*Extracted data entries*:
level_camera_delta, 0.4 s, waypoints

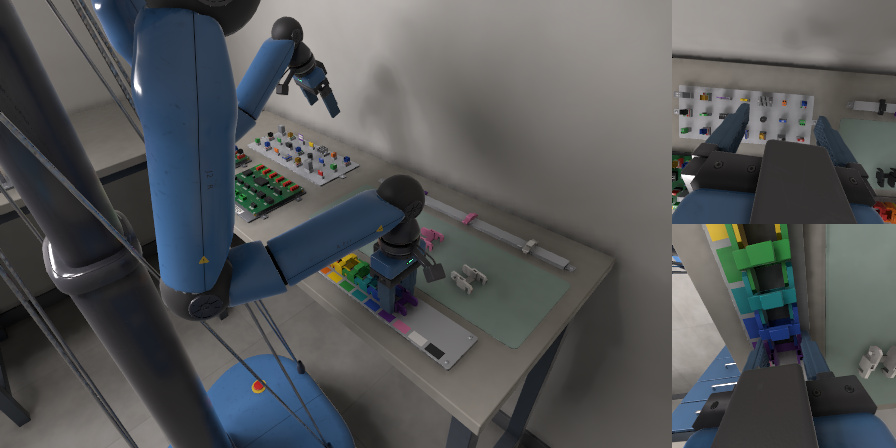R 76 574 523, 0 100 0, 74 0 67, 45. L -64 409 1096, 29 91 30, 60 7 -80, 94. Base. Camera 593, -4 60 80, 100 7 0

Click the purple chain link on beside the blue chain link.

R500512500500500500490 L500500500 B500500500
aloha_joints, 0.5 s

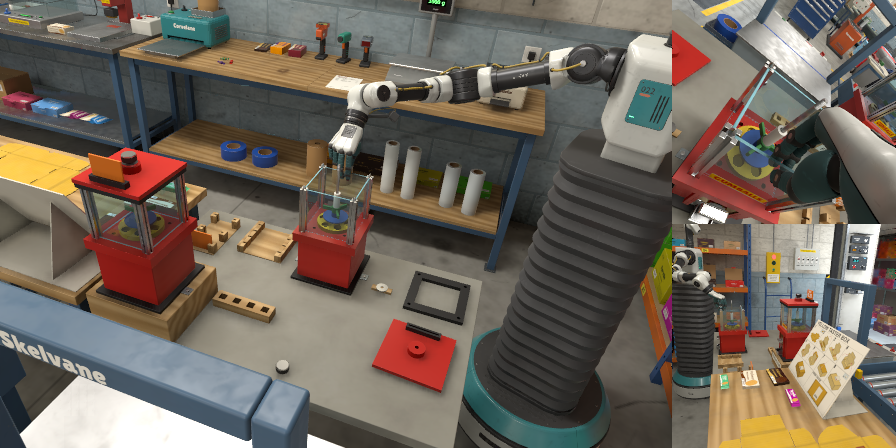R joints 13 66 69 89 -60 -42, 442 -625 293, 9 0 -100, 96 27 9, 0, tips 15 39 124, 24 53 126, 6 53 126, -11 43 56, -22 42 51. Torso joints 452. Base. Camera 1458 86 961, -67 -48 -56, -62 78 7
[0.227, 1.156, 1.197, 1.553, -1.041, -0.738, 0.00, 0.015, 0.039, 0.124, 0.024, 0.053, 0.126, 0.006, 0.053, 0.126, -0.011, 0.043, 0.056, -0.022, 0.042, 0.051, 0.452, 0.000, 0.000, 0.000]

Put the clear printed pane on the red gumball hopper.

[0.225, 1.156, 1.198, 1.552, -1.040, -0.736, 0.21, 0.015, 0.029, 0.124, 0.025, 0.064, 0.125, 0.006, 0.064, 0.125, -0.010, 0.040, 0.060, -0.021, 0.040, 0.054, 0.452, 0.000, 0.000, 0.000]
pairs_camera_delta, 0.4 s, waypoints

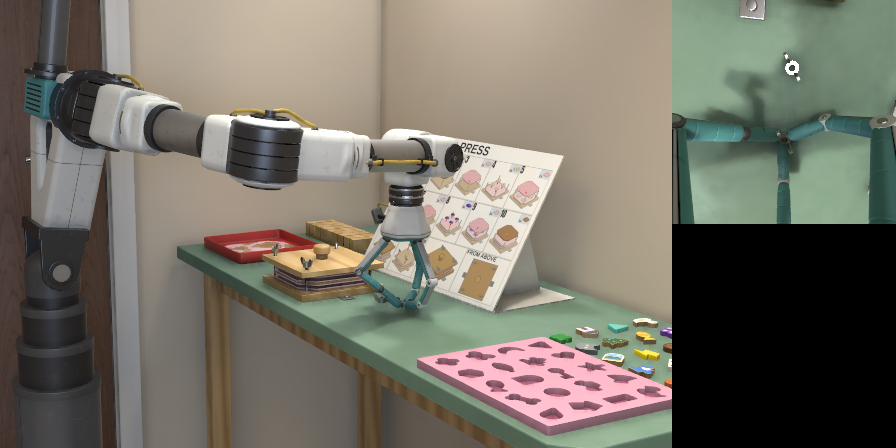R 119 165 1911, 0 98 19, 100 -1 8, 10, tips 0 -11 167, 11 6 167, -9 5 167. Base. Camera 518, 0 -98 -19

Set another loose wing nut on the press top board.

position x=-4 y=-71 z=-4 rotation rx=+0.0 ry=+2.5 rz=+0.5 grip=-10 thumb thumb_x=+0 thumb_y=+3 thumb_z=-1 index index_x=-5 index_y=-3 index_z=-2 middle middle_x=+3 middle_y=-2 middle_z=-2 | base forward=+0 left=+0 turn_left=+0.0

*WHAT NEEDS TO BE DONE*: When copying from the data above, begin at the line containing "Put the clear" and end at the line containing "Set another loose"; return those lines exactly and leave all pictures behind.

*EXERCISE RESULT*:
Put the clear printed pane on the red gumball hopper.

[0.225, 1.156, 1.198, 1.552, -1.040, -0.736, 0.21, 0.015, 0.029, 0.124, 0.025, 0.064, 0.125, 0.006, 0.064, 0.125, -0.010, 0.040, 0.060, -0.021, 0.040, 0.054, 0.452, 0.000, 0.000, 0.000]
pairs_camera_delta, 0.4 s, waypoints

R 119 165 1911, 0 98 19, 100 -1 8, 10, tips 0 -11 167, 11 6 167, -9 5 167. Base. Camera 518, 0 -98 -19

Set another loose wing nut on the press top board.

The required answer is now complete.